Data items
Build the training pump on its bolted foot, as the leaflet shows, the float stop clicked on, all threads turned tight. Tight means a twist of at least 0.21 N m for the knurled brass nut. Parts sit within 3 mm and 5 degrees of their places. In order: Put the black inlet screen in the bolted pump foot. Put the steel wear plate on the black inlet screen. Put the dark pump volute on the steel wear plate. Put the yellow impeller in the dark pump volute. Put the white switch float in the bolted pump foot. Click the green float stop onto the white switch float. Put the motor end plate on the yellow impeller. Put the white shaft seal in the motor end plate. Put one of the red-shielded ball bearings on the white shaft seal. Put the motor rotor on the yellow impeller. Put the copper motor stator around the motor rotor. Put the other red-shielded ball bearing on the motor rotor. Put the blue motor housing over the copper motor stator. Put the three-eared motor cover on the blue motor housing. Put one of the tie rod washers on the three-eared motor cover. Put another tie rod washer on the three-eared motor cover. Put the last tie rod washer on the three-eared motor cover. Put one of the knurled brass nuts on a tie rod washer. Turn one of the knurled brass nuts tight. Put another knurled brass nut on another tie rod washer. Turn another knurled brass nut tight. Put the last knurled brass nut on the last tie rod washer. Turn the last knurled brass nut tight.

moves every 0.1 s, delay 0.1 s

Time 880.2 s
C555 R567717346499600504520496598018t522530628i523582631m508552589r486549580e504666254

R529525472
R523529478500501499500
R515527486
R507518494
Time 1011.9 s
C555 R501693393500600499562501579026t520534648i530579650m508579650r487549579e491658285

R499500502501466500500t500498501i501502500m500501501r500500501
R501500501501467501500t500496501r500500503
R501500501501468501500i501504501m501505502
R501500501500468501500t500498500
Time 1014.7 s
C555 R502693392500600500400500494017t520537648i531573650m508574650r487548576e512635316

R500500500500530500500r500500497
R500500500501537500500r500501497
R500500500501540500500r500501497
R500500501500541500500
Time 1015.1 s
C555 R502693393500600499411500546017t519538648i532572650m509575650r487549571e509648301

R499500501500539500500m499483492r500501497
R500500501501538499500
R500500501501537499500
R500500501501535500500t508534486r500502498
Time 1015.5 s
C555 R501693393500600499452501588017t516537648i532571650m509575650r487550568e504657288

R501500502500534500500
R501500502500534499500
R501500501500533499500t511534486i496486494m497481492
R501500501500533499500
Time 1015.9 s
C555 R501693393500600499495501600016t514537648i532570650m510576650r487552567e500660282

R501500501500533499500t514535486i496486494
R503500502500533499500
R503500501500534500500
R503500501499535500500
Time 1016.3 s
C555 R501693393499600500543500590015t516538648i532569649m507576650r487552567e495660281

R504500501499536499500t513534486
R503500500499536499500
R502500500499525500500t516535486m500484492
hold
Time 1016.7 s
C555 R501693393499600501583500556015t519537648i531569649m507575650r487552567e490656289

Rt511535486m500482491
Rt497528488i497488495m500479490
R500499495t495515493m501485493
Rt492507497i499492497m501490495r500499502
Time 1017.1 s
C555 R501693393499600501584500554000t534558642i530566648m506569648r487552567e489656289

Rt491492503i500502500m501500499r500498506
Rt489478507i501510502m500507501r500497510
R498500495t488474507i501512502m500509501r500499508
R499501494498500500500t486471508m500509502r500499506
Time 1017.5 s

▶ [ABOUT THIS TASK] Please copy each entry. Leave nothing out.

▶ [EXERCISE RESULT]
Build the training pump on its bolted foot, as the leaflet shows, the float stop clicked on, all threads turned tight. Tight means a twist of at least 0.21 N m for the knurled brass nut. Parts sit within 3 mm and 5 degrees of their places. In order: Put the black inlet screen in the bolted pump foot. Put the steel wear plate on the black inlet screen. Put the dark pump volute on the steel wear plate. Put the yellow impeller in the dark pump volute. Put the white switch float in the bolted pump foot. Click the green float stop onto the white switch float. Put the motor end plate on the yellow impeller. Put the white shaft seal in the motor end plate. Put one of the red-shielded ball bearings on the white shaft seal. Put the motor rotor on the yellow impeller. Put the copper motor stator around the motor rotor. Put the other red-shielded ball bearing on the motor rotor. Put the blue motor housing over the copper motor stator. Put the three-eared motor cover on the blue motor housing. Put one of the tie rod washers on the three-eared motor cover. Put another tie rod washer on the three-eared motor cover. Put the last tie rod washer on the three-eared motor cover. Put one of the knurled brass nuts on a tie rod washer. Turn one of the knurled brass nuts tight. Put another knurled brass nut on another tie rod washer. Turn another knurled brass nut tight. Put the last knurled brass nut on the last tie rod washer. Turn the last knurled brass nut tight.

moves every 0.1 s, delay 0.1 s

Time 880.2 s
C555 R567717346499600504520496598018t522530628i523582631m508552589r486549580e504666254

R529525472
R523529478500501499500
R515527486
R507518494
Time 1011.9 s
C555 R501693393500600499562501579026t520534648i530579650m508579650r487549579e491658285

R499500502501466500500t500498501i501502500m500501501r500500501
R501500501501467501500t500496501r500500503
R501500501501468501500i501504501m501505502
R501500501500468501500t500498500
Time 1014.7 s
C555 R502693392500600500400500494017t520537648i531573650m508574650r487548576e512635316

R500500500500530500500r500500497
R500500500501537500500r500501497
R500500500501540500500r500501497
R500500501500541500500
Time 1015.1 s
C555 R502693393500600499411500546017t519538648i532572650m509575650r487549571e509648301

R499500501500539500500m499483492r500501497
R500500501501538499500
R500500501501537499500
R500500501501535500500t508534486r500502498
Time 1015.5 s
C555 R501693393500600499452501588017t516537648i532571650m509575650r487550568e504657288

R501500502500534500500
R501500502500534499500
R501500501500533499500t511534486i496486494m497481492
R501500501500533499500
Time 1015.9 s
C555 R501693393500600499495501600016t514537648i532570650m510576650r487552567e500660282

R501500501500533499500t514535486i496486494
R503500502500533499500
R503500501500534500500
R503500501499535500500
Time 1016.3 s
C555 R501693393499600500543500590015t516538648i532569649m507576650r487552567e495660281

R504500501499536499500t513534486
R503500500499536499500
R502500500499525500500t516535486m500484492
hold
Time 1016.7 s
C555 R501693393499600501583500556015t519537648i531569649m507575650r487552567e490656289

Rt511535486m500482491
Rt497528488i497488495m500479490
R500499495t495515493m501485493
Rt492507497i499492497m501490495r500499502
Time 1017.1 s
C555 R501693393499600501584500554000t534558642i530566648m506569648r487552567e489656289

Rt491492503i500502500m501500499r500498506
Rt489478507i501510502m500507501r500497510
R498500495t488474507i501512502m500509501r500499508
R499501494498500500500t486471508m500509502r500499506
Time 1017.5 s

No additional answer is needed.